12. Share-based payments
Under the General Employee Share-option Plan (GESP), the Group, at its discretion, may grant share options over ordinary shares of the parent to employees and directors. The options are generally granted as equity-settled. The fair value of share options granted is estimated at the date of grant using an appropriate valuation model. The expense associated with issuing these options is pushed down from the ultimate parent company to the entity in which the employees are employed. The expense is recognised in profit or loss in the Company with a corresponding increase in capital contribution received from the parent.
The key inputs used to determine the fair value include the share price at the date of grant; any exercise price attached to the option; the vesting period of the award; an appropriate risk free rate; the impact of any dividend rights attached to the grant; and an expected share price volatility, estimated with reference to published volatility rates of publicly listed comparable companies.
Current period grants
2022 PSP
In the six months ended 30 June 2022, the Group issued 2 grants under the PSP scheme.
On 4 April 2022, 5,069,039 options over shares in Made.com Group Plc were issued to select members of senior management with an exercise price of £nil. A small number of these options (95,590) were granted as phantom options and will be accounted for as cash-settled. The remaining options (4,973,449) are accounted for as equity settled. Subject to the specific performance conditions, the options will vest on the third anniversary of the grant date. Of the total options granted, 1,156,702 are subject to a 2-year post-vesting hold period.
On 28 June 2022, an additional 1,861,696 options over shares in Made.com Group Plc were issued to select members of senior management who had joined the business post April 2022, with an exercise price of £nil. Subject to the specific performance conditions, the options will vest on the third anniversary of the grant date. Of the total options granted, 1,408,450 are subject to a 2-year post-vesting hold period.
Both grants are subject to the same performance conditions. Under the plan rules, continued employment over the vesting period is a requirement.

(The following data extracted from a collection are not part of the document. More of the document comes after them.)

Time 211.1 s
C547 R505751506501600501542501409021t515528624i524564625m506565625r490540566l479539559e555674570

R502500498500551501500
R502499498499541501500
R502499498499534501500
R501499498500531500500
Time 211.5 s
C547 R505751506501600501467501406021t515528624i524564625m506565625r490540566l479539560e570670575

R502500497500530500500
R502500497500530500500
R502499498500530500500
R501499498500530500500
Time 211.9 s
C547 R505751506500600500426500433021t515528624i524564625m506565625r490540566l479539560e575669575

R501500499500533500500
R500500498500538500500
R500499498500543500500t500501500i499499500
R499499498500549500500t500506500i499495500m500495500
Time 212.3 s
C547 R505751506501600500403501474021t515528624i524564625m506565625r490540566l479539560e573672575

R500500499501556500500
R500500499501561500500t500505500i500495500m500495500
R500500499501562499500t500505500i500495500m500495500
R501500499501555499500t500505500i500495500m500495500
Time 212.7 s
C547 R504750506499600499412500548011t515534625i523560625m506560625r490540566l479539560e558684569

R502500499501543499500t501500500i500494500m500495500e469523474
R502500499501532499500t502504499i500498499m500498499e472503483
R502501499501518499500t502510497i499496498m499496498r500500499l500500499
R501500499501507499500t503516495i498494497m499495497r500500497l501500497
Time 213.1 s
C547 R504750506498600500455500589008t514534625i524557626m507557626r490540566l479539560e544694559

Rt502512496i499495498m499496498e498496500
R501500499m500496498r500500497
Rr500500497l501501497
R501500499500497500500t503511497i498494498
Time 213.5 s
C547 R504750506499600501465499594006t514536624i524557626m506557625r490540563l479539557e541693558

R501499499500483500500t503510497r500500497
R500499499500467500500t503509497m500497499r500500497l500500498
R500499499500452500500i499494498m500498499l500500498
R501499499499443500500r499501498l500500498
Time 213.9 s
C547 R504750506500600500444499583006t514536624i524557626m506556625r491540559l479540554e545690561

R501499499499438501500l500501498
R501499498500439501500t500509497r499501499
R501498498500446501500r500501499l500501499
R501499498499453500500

In addition, the following performance conditions apply:
Performance condition | % of grant applied to | Target |
Relative TSR - FTSE 250 | 12.5% | Awards will vest on a straight line basis from 25% to 100% if relative TSR growth is between 50% to 75%. |
Relative TSR - Comparator group (E-commerce & Retail) | 12.5% | Awards will vest on a straight line basis from 25% to 100% if relative TSR growth is between 50% to 75%. |
GOV Growth | 25% | Awards will vest on a straight line basis from 25% to 100% if CAGR GOV growth is between 25% to 32% |
EPS | 25% | Awards will vest on a straight line basis from 25% to 100% if EPS growth is between 8.1p to 9.9p |
ESG: Sustainable timber sourcing | 8.33% | Awards will vest on a straight line basis from 25% to 100% if sustainable timber sourcing is between 80% to 100% |
ESG: Sustainable textile sourcing | 8.33% | Awards will vest on a straight line basis from 25% to 100% if sustainable textile sourcing is between 80% to 100% |
ESG: Product packaging | 8.33% | Awards will vest on a straight line basis from 25% to 100% if between 80% to 100% of product packaging is sustainably sourced, and recycled or recyclable |
The grants are subject to both market and non-market performance conditions. The fair values for the elements of the grants subject to market performance conditions have been determined using the Monte Carlo valuation method. The fair values for the elements of the grants subject to non-market performance conditions have been determined using the Black-Scholes model.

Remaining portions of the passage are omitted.